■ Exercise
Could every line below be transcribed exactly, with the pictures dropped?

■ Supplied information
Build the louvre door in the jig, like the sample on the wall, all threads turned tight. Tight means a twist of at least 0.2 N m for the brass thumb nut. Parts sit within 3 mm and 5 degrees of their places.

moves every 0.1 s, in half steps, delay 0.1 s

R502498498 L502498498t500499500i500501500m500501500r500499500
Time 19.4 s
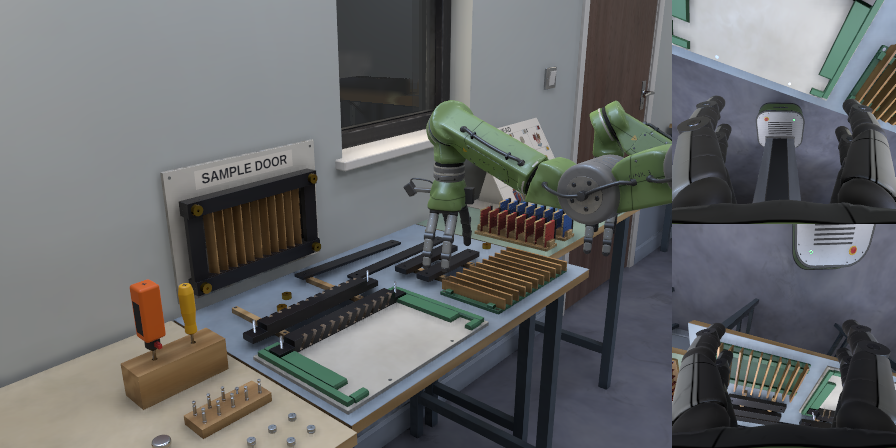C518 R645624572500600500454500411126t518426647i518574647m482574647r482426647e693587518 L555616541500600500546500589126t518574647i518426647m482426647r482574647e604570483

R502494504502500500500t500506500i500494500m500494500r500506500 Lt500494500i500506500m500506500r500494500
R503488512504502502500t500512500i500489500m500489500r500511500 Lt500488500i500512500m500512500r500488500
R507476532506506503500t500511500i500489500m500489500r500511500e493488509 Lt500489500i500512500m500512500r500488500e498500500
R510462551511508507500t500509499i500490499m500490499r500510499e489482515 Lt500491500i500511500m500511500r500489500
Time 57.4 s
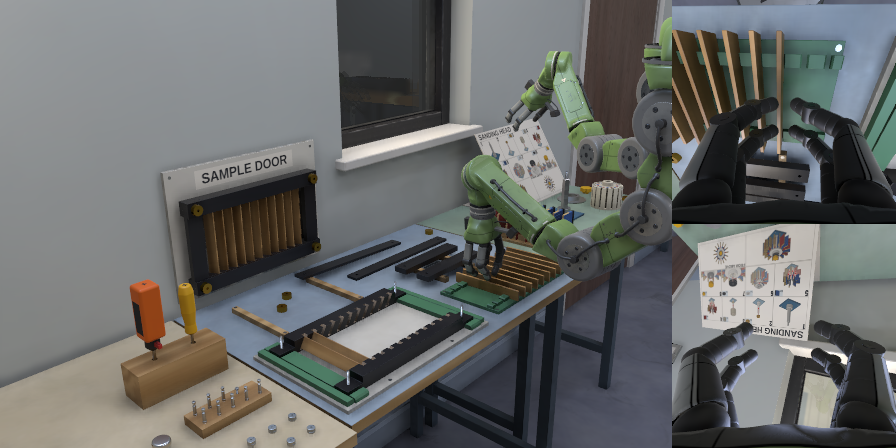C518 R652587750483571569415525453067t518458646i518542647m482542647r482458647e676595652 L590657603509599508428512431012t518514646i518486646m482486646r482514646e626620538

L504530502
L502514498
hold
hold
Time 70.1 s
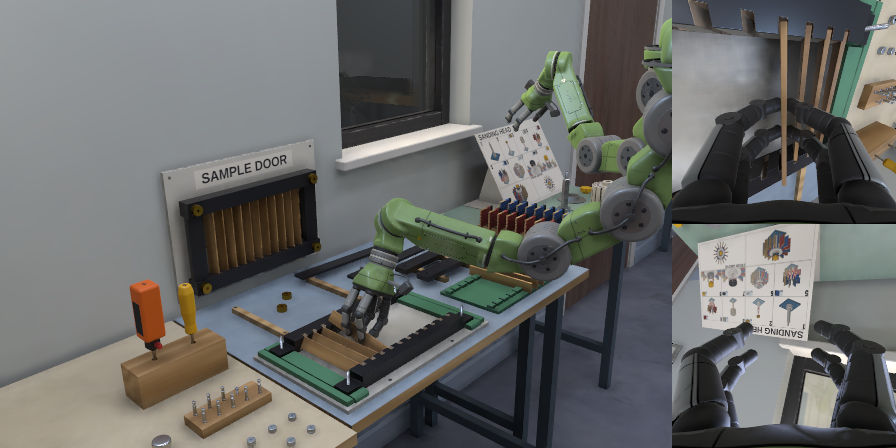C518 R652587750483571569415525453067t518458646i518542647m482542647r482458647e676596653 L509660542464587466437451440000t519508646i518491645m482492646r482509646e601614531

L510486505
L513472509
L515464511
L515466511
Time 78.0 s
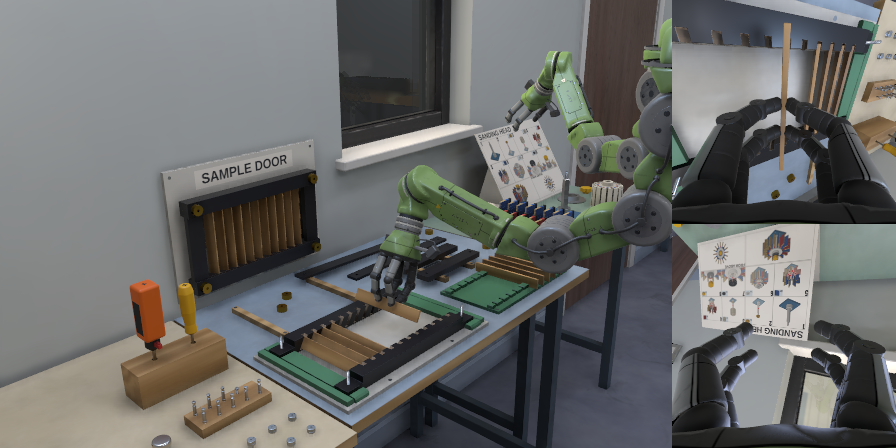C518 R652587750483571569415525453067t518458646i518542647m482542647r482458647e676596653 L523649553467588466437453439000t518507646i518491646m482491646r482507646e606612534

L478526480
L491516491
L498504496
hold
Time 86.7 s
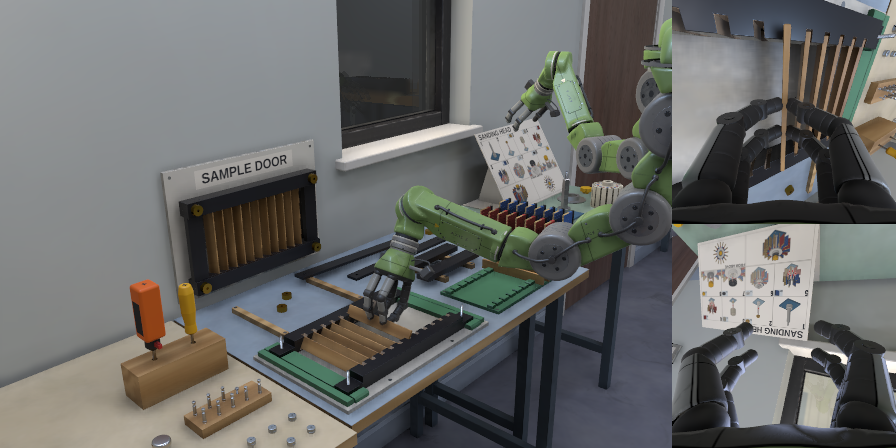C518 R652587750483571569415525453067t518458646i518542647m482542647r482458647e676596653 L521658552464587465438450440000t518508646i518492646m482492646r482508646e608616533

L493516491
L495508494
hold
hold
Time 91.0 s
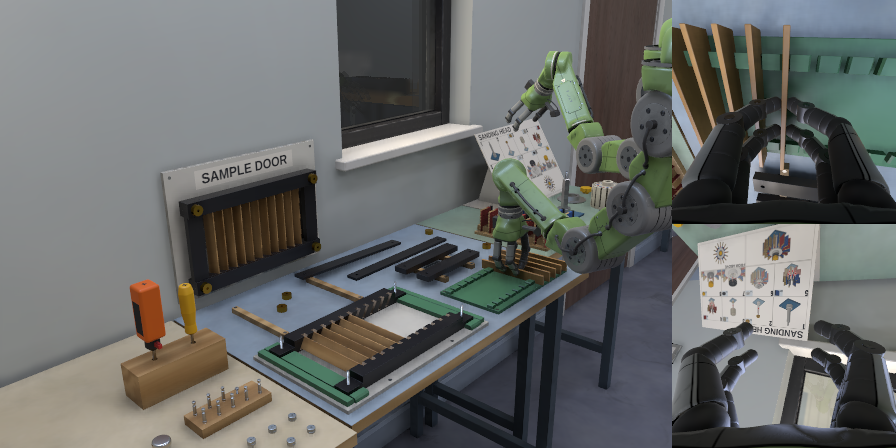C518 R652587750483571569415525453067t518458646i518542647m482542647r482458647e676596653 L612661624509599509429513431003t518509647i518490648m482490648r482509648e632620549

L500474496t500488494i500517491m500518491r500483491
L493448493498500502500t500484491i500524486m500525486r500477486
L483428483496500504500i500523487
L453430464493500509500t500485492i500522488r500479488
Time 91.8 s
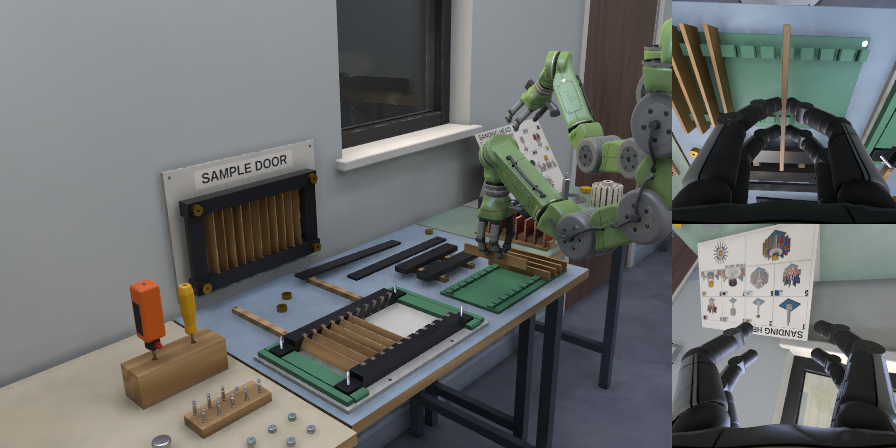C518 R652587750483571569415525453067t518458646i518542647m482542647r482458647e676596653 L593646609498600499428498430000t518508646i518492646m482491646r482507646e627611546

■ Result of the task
Build the louvre door in the jig, like the sample on the wall, all threads turned tight. Tight means a twist of at least 0.2 N m for the brass thumb nut. Parts sit within 3 mm and 5 degrees of their places.

moves every 0.1 s, in half steps, delay 0.1 s

R502498498 L502498498t500499500i500501500m500501500r500499500
Time 19.4 s
C518 R645624572500600500454500411126t518426647i518574647m482574647r482426647e693587518 L555616541500600500546500589126t518574647i518426647m482426647r482574647e604570483

R502494504502500500500t500506500i500494500m500494500r500506500 Lt500494500i500506500m500506500r500494500
R503488512504502502500t500512500i500489500m500489500r500511500 Lt500488500i500512500m500512500r500488500
R507476532506506503500t500511500i500489500m500489500r500511500e493488509 Lt500489500i500512500m500512500r500488500e498500500
R510462551511508507500t500509499i500490499m500490499r500510499e489482515 Lt500491500i500511500m500511500r500489500
Time 57.4 s
C518 R652587750483571569415525453067t518458646i518542647m482542647r482458647e676595652 L590657603509599508428512431012t518514646i518486646m482486646r482514646e626620538

L504530502
L502514498
hold
hold
Time 70.1 s
C518 R652587750483571569415525453067t518458646i518542647m482542647r482458647e676596653 L509660542464587466437451440000t519508646i518491645m482492646r482509646e601614531

L510486505
L513472509
L515464511
L515466511
Time 78.0 s
C518 R652587750483571569415525453067t518458646i518542647m482542647r482458647e676596653 L523649553467588466437453439000t518507646i518491646m482491646r482507646e606612534

L478526480
L491516491
L498504496
hold
Time 86.7 s
C518 R652587750483571569415525453067t518458646i518542647m482542647r482458647e676596653 L521658552464587465438450440000t518508646i518492646m482492646r482508646e608616533

L493516491
L495508494
hold
hold
Time 91.0 s
C518 R652587750483571569415525453067t518458646i518542647m482542647r482458647e676596653 L612661624509599509429513431003t518509647i518490648m482490648r482509648e632620549

L500474496t500488494i500517491m500518491r500483491
L493448493498500502500t500484491i500524486m500525486r500477486
L483428483496500504500i500523487
L453430464493500509500t500485492i500522488r500479488
Time 91.8 s
C518 R652587750483571569415525453067t518458646i518542647m482542647r482458647e676596653 L593646609498600499428498430000t518508646i518492646m482491646r482507646e627611546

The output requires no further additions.